“It’s a meeting to make plans, that’s all. Now I’ve said enough about that, and you’ve asked enough questions.” A hint of frost was creeping into her voice. “Honestly,” she said, as if scolding a schoolboy. She finished dressing in silence, putting on her mink coat, her long red leather gloves and getting her handbag, and Michael let her alone.

  When Franziska was ready to go, Michael unlocked the door for her. Before he could turn the cut-glass knob, she placed her hand on his.

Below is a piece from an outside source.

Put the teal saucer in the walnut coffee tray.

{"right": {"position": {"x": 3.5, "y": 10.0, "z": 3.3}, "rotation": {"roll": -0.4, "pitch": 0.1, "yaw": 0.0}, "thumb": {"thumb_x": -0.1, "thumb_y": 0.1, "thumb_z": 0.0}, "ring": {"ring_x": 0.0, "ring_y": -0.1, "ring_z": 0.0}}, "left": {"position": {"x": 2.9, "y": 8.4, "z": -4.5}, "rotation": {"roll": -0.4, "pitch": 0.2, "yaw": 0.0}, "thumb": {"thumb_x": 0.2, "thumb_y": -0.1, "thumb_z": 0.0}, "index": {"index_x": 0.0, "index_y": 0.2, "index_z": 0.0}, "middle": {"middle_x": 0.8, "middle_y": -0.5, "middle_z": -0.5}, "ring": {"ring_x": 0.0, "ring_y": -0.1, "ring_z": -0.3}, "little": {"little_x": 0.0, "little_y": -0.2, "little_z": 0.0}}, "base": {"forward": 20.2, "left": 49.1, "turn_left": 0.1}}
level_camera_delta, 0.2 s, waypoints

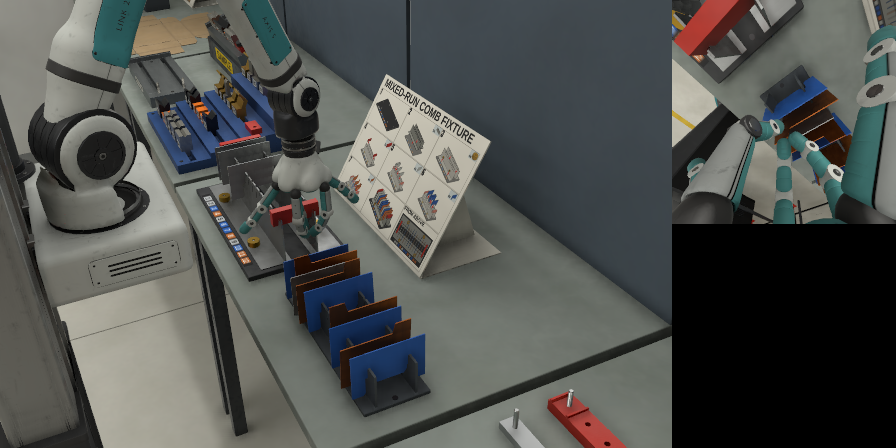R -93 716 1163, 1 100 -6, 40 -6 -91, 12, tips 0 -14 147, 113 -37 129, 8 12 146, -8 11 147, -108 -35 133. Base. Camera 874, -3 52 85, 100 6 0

  “I am never unprofessional,” she said. “Not when I’m working. Or…when I’m involved in a project. We won’t talk about this anymore.” It was a statement not to be challenged. Her face softened, and with it her voice. “If you’ll be downstairs in front of the hotel at ten-thirty, I’ll come for you.”

  “In public?” he asked.

  A naughty little laugh wanted so much to spring from her mouth. A muscle in her jaw moved to clench it shut, but her eyes were sparkling. “You,” she said, “are part gentleman and all beast.” The way she said it, that put him far ahead of other men she knew. She pushed him playfully on the chest, and then she opened the door for herself, went out into the hallway and closed the door behind her.

  One of the hardest things he’d ever done was not open the door and watch her walk away, heading for the staircase since the elevator wasn’t working due to the lack of lubricating fluids for the motor. He lay on the bed for awhile, but it smelled too much like her. He got up and in the bathroom splashed cold water in his face. The bathroom, too, was heady with her fragrance. She was even still in his own freshly-washed skin and hair. He would have to cut his nose off if he wanted to be rid of her.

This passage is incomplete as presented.